Мы остановились на переправе, возле прилегавшего к лесу мостика, ветхие бревна которого держались на честном слове.
Ленька, скинув кожаный шлем, раздумывал над тем, какую нагрузку сможет выдержать это сооружение: не провалится ли оно под тяжестью его танков?
Сельскую дремотную тишину рассек резкий рокот мотора. Мой гнедой вздрогнул, беспокойно повел ушами… умный конь словно предчувствовал то, что наступило потом… Но не будем опережать событий.
Из березового леска выскочил мотоцикл с прицепом.
Сержант, сидевший за рулем, затормозил прямо перед нами, а лейтенант нетерпеливо бросил из коляски:
- Бронеотряд капитана Леонида Чечуги?
- Я Чечуга, - хмуро ответил Ленька, присматриваясь к лоснившимся сапогам лейтенанта и его застывшей физиономии манекена.
- Приказ генерала Карбасова! - Он протянул зеленый конверт так, как обычно протягивают гардеробщику номерок от вешалки. - Приступайте к выполнению немедленно!
- Карбасов… - вслух подумал я. - Ведь он должен быть на севере.
- Был на севере, а неделю назад стал командующим нашей армией.
- Карбасов как раз и пишет… - начал Ленька, протягивая мне приказ.
- Совершенно секретно! - прервал его предостерегающим тоном, лощеный лейтенант.
- Я же своему командиру докладываю… - стал было оправдываться Ленька, но тот снова прервал его:
- С каких это пор врачи командуют строевиками? Немедленно выполняйте приказ! Генерал поручил мне лично проследить за его выполнением и препроводить вас на линию наступления.
Это "лично" звучало высокомерно и чванливо. "Ах ты, штабная крыса, - подумал я, - судомойка при великой стратегии…"

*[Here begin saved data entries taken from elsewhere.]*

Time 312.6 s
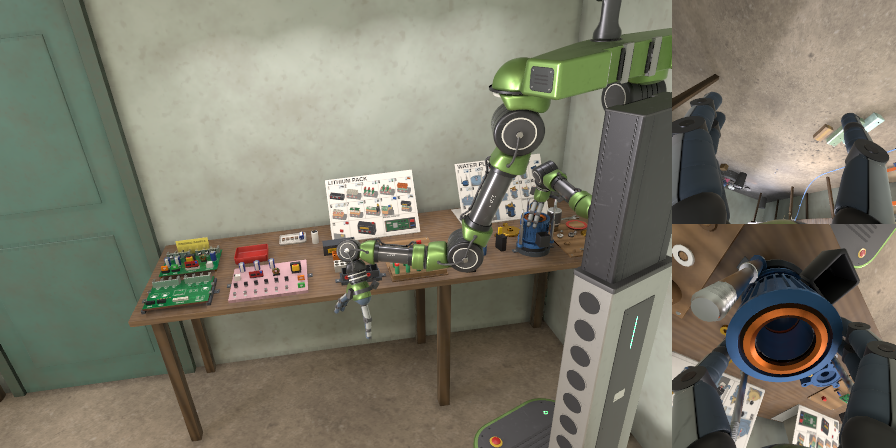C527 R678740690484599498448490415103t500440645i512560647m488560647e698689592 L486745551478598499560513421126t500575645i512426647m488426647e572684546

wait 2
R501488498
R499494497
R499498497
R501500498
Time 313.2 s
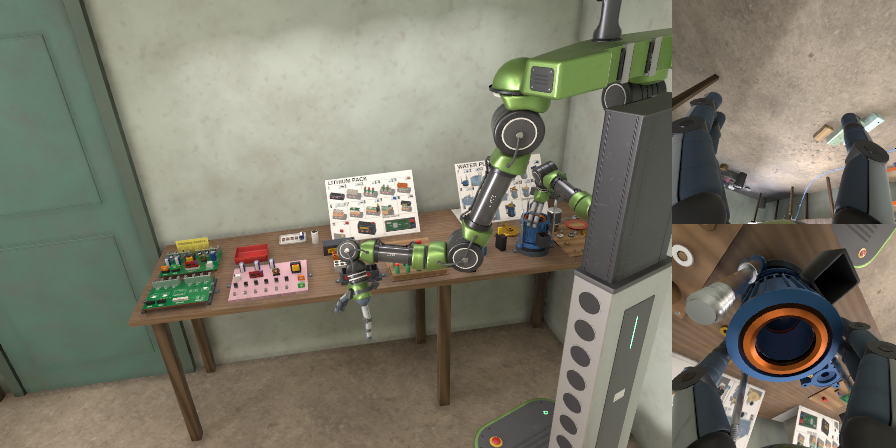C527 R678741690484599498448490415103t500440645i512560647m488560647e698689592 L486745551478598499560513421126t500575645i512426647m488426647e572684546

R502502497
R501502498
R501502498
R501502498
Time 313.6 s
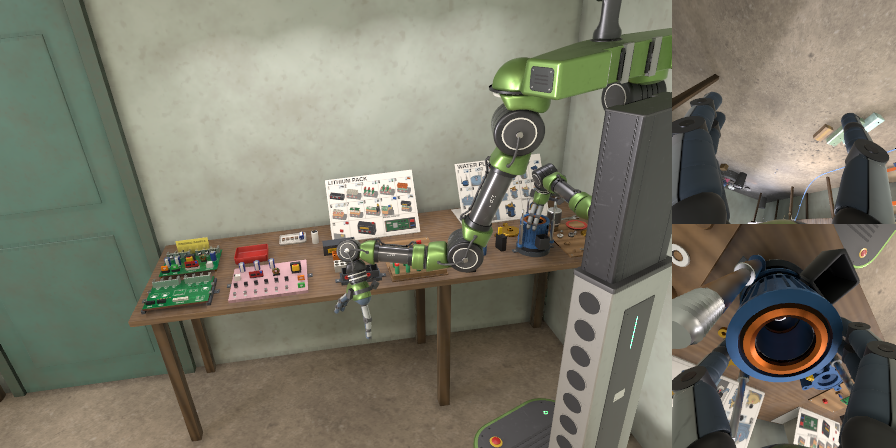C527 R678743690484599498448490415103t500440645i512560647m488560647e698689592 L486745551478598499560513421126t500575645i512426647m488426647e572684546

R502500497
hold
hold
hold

Ленькины танки черепашьим шагом тащились по мосту. Мост конвульсивно вздрагивал, как астматик в приступе удушья, но все же выдержал.

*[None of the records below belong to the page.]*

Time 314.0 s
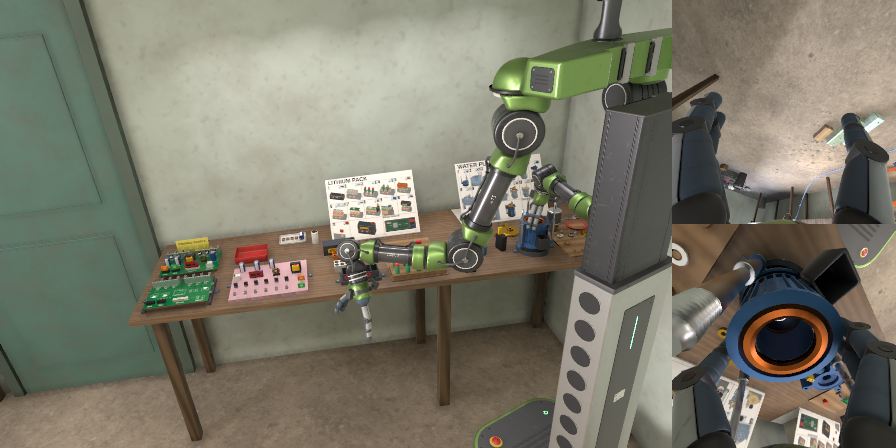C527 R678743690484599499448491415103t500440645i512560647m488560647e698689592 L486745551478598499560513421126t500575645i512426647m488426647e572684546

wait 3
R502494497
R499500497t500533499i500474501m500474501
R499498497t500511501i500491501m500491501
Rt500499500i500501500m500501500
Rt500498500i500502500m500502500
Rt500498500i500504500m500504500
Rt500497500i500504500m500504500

- Берем немцев в мешок! - успел шепнуть мне на прощание Ленька. Я должен выбить их из Колодзянки и захлопнуть ловушку.
"Семь километров, - подсчитал я, глядя вслед замыкающему, двенадцатому танку. - Через полчаса, если все пойдет гладко, я услышу отзвуки битвы, а через два часа… может, и мы двинемся за фронтом…"
- От сэ, скажу я вам, гадюка! Святым духом познав, што вы дохтур?!!
Огромный беловежец Кичкайлло сидел сгорбившись на донской лошадке, ноги его почти доставали до земли. Он продолжал смотреть на удалявшийся мотоцикл. Наверное, такое же сосредоточенное выражение лица бывало у него, когда он нападал в чаще на свежий след зверя.